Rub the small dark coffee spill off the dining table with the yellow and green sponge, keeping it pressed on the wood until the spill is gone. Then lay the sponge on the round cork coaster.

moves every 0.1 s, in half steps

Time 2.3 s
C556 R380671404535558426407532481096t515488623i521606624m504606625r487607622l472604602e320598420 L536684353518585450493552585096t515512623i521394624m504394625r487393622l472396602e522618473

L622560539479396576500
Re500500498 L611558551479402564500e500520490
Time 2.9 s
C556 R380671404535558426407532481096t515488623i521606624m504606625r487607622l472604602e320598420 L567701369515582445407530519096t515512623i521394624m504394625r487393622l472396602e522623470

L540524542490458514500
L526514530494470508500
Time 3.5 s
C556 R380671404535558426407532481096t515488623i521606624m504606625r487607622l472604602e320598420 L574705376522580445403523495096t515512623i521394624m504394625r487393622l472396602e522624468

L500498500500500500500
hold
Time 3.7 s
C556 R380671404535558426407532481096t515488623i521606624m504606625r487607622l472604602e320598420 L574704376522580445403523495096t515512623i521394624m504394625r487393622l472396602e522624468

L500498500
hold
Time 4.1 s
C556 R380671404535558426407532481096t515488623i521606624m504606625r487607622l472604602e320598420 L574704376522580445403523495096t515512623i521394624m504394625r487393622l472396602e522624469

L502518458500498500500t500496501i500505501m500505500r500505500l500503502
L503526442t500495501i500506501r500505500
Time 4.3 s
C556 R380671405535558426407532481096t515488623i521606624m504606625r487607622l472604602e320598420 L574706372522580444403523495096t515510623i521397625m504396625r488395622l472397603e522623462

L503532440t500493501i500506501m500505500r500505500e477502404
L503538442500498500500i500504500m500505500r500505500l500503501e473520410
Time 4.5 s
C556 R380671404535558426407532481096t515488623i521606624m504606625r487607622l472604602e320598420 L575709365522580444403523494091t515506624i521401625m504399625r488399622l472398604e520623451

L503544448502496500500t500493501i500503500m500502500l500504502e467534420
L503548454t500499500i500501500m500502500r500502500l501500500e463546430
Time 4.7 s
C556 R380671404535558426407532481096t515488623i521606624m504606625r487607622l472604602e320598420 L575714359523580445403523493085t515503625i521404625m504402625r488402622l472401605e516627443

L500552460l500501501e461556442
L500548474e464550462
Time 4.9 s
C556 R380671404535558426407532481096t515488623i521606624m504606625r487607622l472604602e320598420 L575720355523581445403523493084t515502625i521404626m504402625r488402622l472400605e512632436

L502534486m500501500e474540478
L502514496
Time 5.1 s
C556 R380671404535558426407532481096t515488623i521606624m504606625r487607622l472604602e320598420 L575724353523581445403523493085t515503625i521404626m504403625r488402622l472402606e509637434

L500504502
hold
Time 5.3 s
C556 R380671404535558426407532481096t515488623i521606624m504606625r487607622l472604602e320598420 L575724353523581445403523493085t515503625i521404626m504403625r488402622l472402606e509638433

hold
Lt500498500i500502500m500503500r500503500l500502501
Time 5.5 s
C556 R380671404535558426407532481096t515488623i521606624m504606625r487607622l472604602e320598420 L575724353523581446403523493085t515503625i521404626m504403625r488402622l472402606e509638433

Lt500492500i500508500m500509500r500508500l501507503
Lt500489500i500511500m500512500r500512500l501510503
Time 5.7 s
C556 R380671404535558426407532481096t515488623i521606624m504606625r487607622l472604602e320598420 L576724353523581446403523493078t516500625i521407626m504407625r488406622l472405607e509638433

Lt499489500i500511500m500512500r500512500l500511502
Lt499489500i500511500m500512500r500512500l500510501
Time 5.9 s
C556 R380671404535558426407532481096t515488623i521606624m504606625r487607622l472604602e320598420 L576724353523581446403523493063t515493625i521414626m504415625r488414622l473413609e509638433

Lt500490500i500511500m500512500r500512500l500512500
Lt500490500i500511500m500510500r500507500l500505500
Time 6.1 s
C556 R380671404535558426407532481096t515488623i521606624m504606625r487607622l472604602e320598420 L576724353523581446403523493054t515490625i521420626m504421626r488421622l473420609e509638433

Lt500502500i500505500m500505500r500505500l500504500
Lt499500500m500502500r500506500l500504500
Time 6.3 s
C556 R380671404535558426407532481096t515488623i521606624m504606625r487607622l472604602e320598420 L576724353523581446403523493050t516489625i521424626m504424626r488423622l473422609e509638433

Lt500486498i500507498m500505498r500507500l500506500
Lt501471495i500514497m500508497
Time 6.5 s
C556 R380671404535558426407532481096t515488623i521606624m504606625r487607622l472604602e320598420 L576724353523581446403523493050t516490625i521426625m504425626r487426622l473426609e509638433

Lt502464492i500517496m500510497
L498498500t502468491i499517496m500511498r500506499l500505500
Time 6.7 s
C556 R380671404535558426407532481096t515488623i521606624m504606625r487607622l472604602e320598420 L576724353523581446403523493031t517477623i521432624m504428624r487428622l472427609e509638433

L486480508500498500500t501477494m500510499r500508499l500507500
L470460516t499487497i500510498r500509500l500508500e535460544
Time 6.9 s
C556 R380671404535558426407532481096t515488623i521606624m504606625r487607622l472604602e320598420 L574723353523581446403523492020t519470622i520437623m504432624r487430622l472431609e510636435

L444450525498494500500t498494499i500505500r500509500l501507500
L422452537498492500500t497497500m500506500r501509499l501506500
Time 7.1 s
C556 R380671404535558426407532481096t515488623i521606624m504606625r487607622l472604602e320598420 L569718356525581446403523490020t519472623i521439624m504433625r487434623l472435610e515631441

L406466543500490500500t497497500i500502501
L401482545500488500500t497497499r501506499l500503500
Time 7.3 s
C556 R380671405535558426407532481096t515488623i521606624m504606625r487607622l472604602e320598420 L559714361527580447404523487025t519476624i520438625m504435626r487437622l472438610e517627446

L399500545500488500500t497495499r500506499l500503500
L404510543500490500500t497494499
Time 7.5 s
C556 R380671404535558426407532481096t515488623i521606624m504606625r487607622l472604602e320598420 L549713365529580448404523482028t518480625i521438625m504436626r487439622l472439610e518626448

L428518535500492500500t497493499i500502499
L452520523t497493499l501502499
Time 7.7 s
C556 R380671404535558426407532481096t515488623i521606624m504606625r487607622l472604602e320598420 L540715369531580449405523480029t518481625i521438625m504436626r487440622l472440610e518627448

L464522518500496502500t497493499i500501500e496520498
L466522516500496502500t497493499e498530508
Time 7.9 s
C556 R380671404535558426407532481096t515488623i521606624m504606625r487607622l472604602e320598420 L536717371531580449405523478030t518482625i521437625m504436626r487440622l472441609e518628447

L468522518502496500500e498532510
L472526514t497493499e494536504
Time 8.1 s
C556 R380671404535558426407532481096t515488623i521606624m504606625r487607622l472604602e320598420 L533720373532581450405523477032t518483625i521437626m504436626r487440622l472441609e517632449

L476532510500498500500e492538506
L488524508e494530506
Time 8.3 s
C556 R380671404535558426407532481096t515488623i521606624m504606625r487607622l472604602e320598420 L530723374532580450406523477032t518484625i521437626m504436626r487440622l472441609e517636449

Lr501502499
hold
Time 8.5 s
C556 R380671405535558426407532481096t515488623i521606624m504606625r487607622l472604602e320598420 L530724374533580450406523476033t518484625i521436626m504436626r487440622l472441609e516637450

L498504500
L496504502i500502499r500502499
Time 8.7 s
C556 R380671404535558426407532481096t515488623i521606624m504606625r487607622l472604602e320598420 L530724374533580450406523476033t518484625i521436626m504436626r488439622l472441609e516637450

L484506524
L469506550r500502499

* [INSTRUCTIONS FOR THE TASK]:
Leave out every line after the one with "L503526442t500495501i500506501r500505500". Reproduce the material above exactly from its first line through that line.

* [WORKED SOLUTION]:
Rub the small dark coffee spill off the dining table with the yellow and green sponge, keeping it pressed on the wood until the spill is gone. Then lay the sponge on the round cork coaster.

moves every 0.1 s, in half steps

Time 2.3 s
C556 R380671404535558426407532481096t515488623i521606624m504606625r487607622l472604602e320598420 L536684353518585450493552585096t515512623i521394624m504394625r487393622l472396602e522618473

L622560539479396576500
Re500500498 L611558551479402564500e500520490
Time 2.9 s
C556 R380671404535558426407532481096t515488623i521606624m504606625r487607622l472604602e320598420 L567701369515582445407530519096t515512623i521394624m504394625r487393622l472396602e522623470

L540524542490458514500
L526514530494470508500
Time 3.5 s
C556 R380671404535558426407532481096t515488623i521606624m504606625r487607622l472604602e320598420 L574705376522580445403523495096t515512623i521394624m504394625r487393622l472396602e522624468

L500498500500500500500
hold
Time 3.7 s
C556 R380671404535558426407532481096t515488623i521606624m504606625r487607622l472604602e320598420 L574704376522580445403523495096t515512623i521394624m504394625r487393622l472396602e522624468

L500498500
hold
Time 4.1 s
C556 R380671404535558426407532481096t515488623i521606624m504606625r487607622l472604602e320598420 L574704376522580445403523495096t515512623i521394624m504394625r487393622l472396602e522624469

L502518458500498500500t500496501i500505501m500505500r500505500l500503502
L503526442t500495501i500506501r500505500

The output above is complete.